February 06, 2017

ATSDR…A New Role under the Clean Air Act?

Posted on February 6, 2017 by Todd E. Palmer

In recent months, the Agency for Toxic Substances and Disease Registry (ATSDR) and the “minimal risk levels” (MRLs) established by ATSDR have played a direct role in EPA’s efforts to regulate stationary sources under the Clean Air Act. The ATSDR is an advisory agency created by CERCLA in 1980 to help EPA assess health hazards associated with Superfund Sites. ATSDR’s role was expanded by the 1984 RCRA Amendments to assess risks from hazardous substance releases at landfills and surface impoundments. In 1986 SARA further expanded ATSDR’s responsibilities under CERCLA to assess the health impacts of hazardous substance releases. 

In response to its CERCLA mandate, ATSDR has developed MRLs which define the level of daily human exposure to a hazardous substance release that is likely to result in no appreciable risk of an adverse non-cancer health effect.  MRLs are designed to be a screening tool and are not intended to identify levels that would trigger cleanup or other action.  As a result, exposure to a hazardous substance above an MRL does not necessarily mean that adverse health effects will occur. Rather, MRLs “are set below levels that, based on current information, might cause adverse health effects in the people most sensitive to such substance-induced effect.” 

In comparison to the MRLs developed under CERCLA, there are two sets of standards established by EPA under the federal Clean Air Act to address health impacts from air emissions.  One of these is the National Ambient Air Quality Standards (“NAAQS”) which define the concentration of a criteria pollutant in ambient air deemed to be protective of human health.  State implementation plans are designed to achieve compliance with NAAQS.  Likewise, the air emissions from permitted stationary sources are analyzed to ensure consistency with NAAQS.  NAAQS are developed through a rigorous process that solicits input from the scientific community and public at large, and are promulgated as rules which are invariably subject to legal challenge and judicial review.  

EPA also establishes emission limitations under Section 112 of the Clean Air Act to control toxic air emissions.  These standards limit the emissions of hazardous air pollutants from specified categories of stationary sources.  EPA assesses the risk to public health and the environment that remains after implementation of these limitations and must promulgate new health based standards to mitigate those residual risks.

In recent months EPA has moved beyond the NAAQS and toxic air pollutant standards to rely upon the ATSDR and its MRLs in identifying the allowable, and ostensibly enforceable, concentration of pollutants in ambient air under the Clean Air Act. 

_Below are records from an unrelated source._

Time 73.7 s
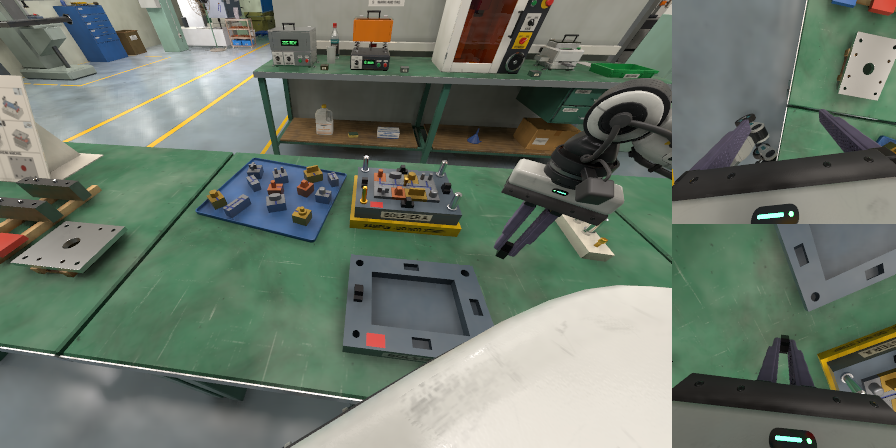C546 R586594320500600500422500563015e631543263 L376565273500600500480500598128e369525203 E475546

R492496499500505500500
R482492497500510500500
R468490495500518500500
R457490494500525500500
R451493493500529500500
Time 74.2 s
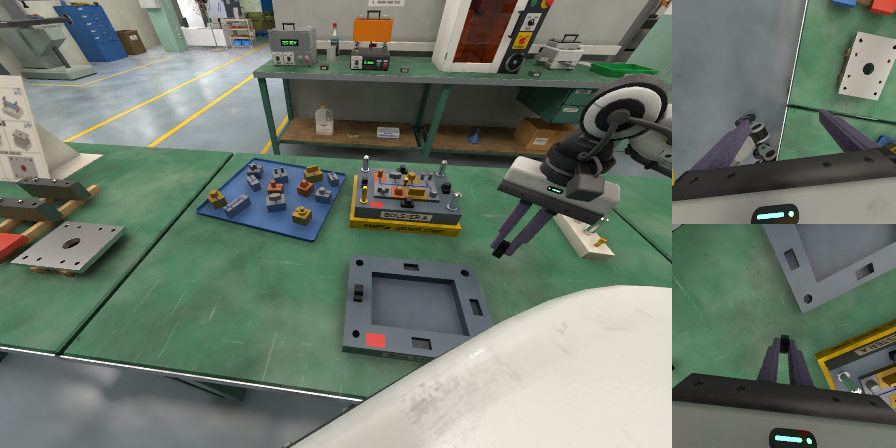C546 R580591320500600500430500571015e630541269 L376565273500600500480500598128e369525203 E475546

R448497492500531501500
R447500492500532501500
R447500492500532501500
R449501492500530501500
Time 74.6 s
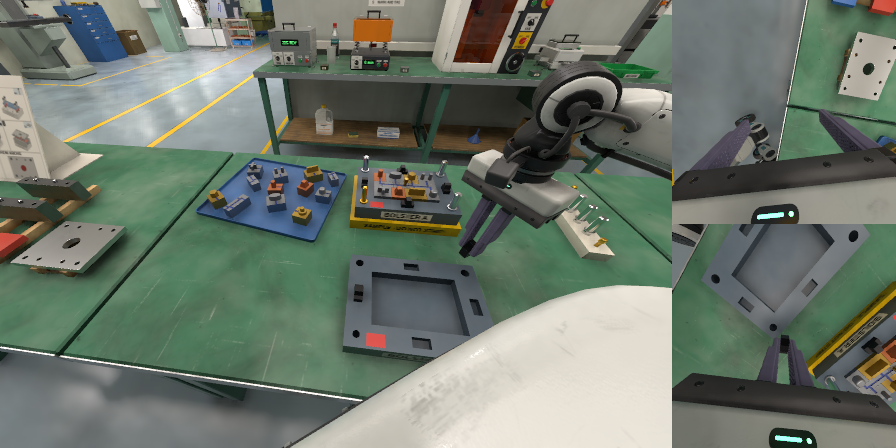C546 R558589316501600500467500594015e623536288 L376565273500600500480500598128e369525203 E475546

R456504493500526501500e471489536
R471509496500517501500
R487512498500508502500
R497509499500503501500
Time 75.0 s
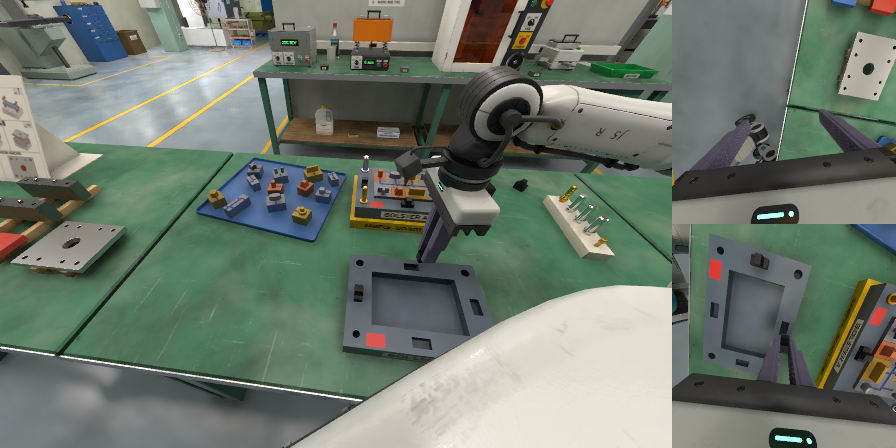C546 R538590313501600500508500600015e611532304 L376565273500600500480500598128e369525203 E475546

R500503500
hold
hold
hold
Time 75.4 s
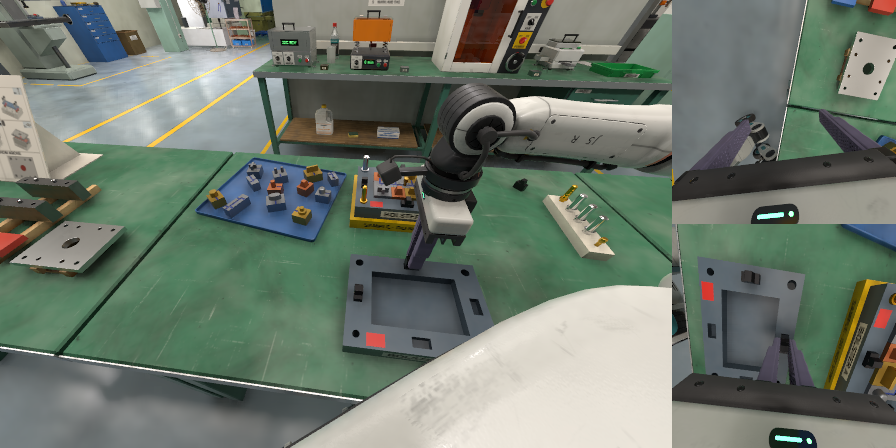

In one case, EPA asked ATSDR to evaluate the ambient air quality surrounding a stationary source.  ATSDR concluded that the monitored concentrations of manganese from that source exceeded the pollutant’s MRL.  Based on this finding, US DOJ filed a civil complaint against the facility.  One of the claims alleged that the monitored manganese concentrations presented an imminent and substantial endangerment to public health and that injunctive action was necessary under Section 303 of the Clean Air Act. The complaint requested a judicial order requiring installation of fence-line air monitors and implementation by the source of all measures necessary to prevent exceedance of the MRL for manganese at those monitors. In effect, EPA identified the MRL as the allowable concentration of manganese to be emitted under the Clean Air Act.  The case has settled.

In other matters, EPA Region 5 utilized the information from an ATSDR health consultation to justify issuance of a Section 114 order under the Clean Air Act which required installation of fence-line PM10 monitors around a facility with outdoor storage piles where manganese emissions were also an issue.  The company refused to install the monitors and EPA filed a civil complaint seeking to enforce the Section 114 order. EPA sought summary judgment, relying in part upon an ATSDR finding that manganese concentrations in the ambient air surrounding a nearby facility exceeded the MRL.  The underlying ATSDR assessment also used PM10 Air Quality Guidelines (AQG) from the World Health Organization (WHO) to conclude that ambient PM10 concentrations might cause respiratory problems for sensitive individuals.  Notably, the WHO AQG are more conservative than the NAAQS (the WHO AQG for PM10 is 50 μg/m3 as a 24-hour mean, whereas the NAAQS for PM10 is 150 μg/m3 averaged over that same time period).  The case settled.

It’s worth noting that ATSDR has finalized approximately 150 inhalation based MRLscovering pollutants emitted by a broad range of industrial facilities.  However, I think it is safe to assume that stationary sources do not view MRLs as imposing any additional Clean Air Act strictures on their operations since the MRLs are not listed as applicable requirements in air permits.  Moreover, the Title I and V permitting programs do not require sources to perform dispersion modeling to ensure compliance with MRLs. 

It remains to be seen whether EPA under the new administration will continue to reach out to ATSDR and utilize the MRLs in addressing air pollutant emissions, particularly where such limits have never been vetted through a rulemaking process.   I wouldn’t bet on it.